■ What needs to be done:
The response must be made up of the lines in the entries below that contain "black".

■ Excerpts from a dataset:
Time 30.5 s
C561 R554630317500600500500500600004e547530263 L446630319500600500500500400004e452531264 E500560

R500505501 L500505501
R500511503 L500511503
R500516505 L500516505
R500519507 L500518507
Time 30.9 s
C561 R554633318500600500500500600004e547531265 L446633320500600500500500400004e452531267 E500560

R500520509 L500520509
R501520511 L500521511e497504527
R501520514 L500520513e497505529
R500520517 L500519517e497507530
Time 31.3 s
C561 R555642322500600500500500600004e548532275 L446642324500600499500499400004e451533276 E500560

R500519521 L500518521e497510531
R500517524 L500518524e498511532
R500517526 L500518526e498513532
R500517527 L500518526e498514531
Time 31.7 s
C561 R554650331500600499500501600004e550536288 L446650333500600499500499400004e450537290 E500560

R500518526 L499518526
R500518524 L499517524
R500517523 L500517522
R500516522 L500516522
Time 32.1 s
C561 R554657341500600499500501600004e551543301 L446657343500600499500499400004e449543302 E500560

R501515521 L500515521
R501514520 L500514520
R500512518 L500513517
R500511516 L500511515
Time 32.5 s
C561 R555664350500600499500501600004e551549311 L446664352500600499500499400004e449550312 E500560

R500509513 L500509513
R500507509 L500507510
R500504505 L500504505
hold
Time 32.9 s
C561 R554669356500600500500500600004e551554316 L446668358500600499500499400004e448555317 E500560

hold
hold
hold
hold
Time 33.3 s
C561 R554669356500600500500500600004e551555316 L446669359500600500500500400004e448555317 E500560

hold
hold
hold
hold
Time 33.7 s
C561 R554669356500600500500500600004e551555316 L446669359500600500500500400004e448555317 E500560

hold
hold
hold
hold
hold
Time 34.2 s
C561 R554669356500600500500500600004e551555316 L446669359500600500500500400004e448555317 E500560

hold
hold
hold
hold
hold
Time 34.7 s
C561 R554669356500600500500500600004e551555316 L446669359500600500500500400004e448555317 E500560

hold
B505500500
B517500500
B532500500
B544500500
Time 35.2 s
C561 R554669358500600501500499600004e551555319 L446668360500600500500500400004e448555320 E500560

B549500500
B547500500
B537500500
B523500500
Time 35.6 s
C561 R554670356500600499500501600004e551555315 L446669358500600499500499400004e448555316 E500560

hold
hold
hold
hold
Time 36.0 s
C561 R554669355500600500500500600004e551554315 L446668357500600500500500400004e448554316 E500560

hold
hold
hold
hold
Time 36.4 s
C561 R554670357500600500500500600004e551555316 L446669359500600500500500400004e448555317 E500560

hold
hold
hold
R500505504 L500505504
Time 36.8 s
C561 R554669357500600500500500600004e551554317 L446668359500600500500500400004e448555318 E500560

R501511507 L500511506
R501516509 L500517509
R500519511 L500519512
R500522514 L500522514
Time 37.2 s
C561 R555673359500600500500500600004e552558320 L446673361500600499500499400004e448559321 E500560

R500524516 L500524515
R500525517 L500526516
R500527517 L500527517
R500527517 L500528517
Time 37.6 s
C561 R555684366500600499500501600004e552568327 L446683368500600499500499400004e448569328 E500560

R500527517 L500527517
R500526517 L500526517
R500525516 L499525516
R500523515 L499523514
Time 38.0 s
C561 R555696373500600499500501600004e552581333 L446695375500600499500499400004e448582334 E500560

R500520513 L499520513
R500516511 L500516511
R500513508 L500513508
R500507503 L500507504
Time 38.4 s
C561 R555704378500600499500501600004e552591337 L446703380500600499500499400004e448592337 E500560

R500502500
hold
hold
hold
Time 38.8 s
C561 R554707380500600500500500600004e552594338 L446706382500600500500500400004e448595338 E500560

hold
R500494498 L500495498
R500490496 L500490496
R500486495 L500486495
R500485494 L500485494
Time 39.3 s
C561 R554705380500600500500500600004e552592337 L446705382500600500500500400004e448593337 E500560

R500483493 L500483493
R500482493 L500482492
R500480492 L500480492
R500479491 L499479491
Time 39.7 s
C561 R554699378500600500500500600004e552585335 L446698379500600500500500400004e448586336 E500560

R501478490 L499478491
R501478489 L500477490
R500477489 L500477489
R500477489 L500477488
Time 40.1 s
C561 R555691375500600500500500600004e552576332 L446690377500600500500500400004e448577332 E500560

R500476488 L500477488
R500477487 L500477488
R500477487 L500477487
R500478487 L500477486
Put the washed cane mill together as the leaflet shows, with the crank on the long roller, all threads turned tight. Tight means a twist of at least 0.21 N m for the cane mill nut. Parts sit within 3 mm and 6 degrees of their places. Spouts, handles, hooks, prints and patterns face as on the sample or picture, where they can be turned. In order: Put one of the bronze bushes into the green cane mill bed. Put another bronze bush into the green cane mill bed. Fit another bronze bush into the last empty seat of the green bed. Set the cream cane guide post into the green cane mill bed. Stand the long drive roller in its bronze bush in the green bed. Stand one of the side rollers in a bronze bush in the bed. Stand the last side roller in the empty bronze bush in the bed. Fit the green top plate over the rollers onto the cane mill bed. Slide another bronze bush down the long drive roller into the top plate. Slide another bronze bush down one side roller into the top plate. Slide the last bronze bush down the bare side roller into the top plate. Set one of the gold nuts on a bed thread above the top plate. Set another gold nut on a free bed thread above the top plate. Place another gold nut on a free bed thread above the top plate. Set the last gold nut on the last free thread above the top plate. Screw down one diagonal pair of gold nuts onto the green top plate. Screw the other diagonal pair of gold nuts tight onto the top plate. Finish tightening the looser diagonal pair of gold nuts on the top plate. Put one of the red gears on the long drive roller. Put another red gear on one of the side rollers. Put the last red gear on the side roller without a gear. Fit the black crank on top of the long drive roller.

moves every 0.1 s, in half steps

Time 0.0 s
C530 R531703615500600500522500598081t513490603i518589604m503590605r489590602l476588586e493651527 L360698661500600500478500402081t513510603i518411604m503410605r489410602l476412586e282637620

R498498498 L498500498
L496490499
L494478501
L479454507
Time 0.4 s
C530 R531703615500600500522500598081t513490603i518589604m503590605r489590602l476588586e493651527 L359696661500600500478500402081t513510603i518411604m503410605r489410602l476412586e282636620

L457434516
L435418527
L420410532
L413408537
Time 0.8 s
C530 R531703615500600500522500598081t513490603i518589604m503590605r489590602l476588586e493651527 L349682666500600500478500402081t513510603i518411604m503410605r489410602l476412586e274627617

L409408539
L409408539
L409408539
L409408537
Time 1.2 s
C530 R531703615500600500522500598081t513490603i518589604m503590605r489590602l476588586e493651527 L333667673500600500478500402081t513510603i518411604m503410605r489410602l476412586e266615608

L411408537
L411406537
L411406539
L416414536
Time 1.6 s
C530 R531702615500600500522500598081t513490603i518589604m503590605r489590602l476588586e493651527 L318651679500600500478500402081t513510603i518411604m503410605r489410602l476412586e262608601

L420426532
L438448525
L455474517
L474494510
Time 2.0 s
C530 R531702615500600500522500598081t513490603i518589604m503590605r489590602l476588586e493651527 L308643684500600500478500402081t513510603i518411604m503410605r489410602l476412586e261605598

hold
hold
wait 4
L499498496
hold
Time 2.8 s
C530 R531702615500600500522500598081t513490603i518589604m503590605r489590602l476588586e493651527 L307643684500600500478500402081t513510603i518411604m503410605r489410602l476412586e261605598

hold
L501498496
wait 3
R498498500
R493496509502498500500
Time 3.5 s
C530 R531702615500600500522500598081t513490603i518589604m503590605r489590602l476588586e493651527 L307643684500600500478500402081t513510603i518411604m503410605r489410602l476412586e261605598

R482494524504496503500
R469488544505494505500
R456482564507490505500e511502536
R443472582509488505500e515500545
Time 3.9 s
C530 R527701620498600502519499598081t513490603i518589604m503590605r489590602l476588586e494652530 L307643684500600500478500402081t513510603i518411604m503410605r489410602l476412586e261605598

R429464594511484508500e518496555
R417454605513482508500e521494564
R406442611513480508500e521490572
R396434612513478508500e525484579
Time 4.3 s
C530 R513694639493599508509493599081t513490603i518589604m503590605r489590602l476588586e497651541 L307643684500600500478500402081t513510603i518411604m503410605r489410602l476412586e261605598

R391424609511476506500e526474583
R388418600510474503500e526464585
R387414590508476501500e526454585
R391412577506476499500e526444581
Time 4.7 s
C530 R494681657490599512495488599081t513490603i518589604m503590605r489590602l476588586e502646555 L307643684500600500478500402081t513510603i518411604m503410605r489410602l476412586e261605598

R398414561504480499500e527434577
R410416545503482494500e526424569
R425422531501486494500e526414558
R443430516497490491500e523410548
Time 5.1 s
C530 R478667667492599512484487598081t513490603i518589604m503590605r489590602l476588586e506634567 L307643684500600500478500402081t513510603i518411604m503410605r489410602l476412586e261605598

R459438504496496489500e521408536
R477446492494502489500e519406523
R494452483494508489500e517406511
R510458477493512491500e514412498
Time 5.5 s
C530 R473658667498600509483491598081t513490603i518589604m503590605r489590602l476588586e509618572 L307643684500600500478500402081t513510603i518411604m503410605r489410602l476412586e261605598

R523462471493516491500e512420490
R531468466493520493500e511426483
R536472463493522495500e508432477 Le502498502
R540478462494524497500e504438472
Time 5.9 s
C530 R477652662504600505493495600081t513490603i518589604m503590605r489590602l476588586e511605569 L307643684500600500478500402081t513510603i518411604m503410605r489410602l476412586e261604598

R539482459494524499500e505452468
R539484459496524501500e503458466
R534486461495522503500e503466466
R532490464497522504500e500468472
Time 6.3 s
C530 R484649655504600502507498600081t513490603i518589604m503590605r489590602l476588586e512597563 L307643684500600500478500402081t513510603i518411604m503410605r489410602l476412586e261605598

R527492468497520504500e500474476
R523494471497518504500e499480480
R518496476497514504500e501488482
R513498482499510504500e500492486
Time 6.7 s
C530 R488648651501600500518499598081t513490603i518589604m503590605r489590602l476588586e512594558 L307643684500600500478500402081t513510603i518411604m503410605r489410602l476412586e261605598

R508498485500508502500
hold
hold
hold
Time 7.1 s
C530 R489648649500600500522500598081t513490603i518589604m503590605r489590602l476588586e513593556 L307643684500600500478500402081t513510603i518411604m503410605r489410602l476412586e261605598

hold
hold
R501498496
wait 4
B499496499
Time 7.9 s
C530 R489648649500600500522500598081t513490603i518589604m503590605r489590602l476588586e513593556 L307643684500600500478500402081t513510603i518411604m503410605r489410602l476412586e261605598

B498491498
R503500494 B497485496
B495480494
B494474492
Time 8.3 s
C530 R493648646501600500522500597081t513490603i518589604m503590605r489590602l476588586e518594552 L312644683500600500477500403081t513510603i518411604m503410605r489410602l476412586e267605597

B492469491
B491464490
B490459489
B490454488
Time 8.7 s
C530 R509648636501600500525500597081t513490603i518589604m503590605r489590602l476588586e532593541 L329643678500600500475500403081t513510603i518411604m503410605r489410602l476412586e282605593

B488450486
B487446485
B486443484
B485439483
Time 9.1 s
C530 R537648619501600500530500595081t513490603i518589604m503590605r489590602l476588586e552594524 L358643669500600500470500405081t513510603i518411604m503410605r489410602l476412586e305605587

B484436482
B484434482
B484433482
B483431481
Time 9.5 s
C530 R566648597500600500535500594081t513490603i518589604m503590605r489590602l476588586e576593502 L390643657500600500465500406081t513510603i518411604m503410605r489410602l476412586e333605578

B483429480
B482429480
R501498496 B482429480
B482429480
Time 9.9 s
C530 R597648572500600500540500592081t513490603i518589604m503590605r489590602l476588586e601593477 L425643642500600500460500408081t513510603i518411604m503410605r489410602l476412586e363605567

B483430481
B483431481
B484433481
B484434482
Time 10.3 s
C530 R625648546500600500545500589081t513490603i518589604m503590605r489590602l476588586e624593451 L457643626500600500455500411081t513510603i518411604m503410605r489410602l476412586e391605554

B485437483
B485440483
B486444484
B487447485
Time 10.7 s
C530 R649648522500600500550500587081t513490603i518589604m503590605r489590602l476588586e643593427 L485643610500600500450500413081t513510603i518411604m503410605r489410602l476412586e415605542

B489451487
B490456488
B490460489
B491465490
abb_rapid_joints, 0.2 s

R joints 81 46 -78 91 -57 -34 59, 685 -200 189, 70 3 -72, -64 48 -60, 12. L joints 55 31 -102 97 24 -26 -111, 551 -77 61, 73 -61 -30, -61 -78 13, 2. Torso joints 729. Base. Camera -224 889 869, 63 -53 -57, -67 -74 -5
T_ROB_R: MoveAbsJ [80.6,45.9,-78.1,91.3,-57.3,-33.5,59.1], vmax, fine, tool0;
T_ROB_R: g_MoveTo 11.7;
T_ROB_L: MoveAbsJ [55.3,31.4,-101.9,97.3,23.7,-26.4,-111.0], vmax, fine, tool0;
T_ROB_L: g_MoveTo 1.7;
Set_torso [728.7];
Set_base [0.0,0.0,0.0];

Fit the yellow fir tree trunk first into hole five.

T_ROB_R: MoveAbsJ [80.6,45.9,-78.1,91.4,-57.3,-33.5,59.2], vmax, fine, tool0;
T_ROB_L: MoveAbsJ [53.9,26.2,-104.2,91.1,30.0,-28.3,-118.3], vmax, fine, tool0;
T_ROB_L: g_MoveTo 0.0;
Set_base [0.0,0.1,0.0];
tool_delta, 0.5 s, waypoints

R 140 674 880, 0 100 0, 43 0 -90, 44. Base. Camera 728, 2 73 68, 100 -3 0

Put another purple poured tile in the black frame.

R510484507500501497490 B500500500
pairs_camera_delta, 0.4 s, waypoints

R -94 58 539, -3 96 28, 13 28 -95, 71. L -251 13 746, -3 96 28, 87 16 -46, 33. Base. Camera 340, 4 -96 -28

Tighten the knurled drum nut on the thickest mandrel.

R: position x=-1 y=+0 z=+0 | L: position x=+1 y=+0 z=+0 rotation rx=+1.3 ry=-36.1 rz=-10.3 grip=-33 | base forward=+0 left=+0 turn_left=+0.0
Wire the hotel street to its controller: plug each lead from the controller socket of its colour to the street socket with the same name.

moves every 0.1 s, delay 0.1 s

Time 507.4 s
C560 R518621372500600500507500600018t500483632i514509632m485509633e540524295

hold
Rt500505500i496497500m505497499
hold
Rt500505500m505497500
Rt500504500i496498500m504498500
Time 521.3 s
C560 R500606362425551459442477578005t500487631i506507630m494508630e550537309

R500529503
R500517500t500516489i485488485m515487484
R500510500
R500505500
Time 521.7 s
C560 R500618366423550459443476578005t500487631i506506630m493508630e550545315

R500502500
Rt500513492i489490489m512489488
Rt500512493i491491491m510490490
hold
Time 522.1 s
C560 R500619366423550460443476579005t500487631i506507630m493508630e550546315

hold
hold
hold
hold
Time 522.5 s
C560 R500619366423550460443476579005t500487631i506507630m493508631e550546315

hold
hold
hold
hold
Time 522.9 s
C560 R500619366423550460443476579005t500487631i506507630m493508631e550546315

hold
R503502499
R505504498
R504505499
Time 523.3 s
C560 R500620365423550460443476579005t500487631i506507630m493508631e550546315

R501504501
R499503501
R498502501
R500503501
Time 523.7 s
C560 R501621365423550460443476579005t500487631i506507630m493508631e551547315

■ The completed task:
Put the washed cane mill together as the leaflet shows, with the crank on the long roller, all threads turned tight. Tight means a twist of at least 0.21 N m for the cane mill nut. Parts sit within 3 mm and 6 degrees of their places. Spouts, handles, hooks, prints and patterns face as on the sample or picture, where they can be turned. In order: Put one of the bronze bushes into the green cane mill bed. Put another bronze bush into the green cane mill bed. Fit another bronze bush into the last empty seat of the green bed. Set the cream cane guide post into the green cane mill bed. Stand the long drive roller in its bronze bush in the green bed. Stand one of the side rollers in a bronze bush in the bed. Stand the last side roller in the empty bronze bush in the bed. Fit the green top plate over the rollers onto the cane mill bed. Slide another bronze bush down the long drive roller into the top plate. Slide another bronze bush down one side roller into the top plate. Slide the last bronze bush down the bare side roller into the top plate. Set one of the gold nuts on a bed thread above the top plate. Set another gold nut on a free bed thread above the top plate. Place another gold nut on a free bed thread above the top plate. Set the last gold nut on the last free thread above the top plate. Screw down one diagonal pair of gold nuts onto the green top plate. Screw the other diagonal pair of gold nuts tight onto the top plate. Finish tightening the looser diagonal pair of gold nuts on the top plate. Put one of the red gears on the long drive roller. Put another red gear on one of the side rollers. Put the last red gear on the side roller without a gear. Fit the black crank on top of the long drive roller.
Put another purple poured tile in the black frame.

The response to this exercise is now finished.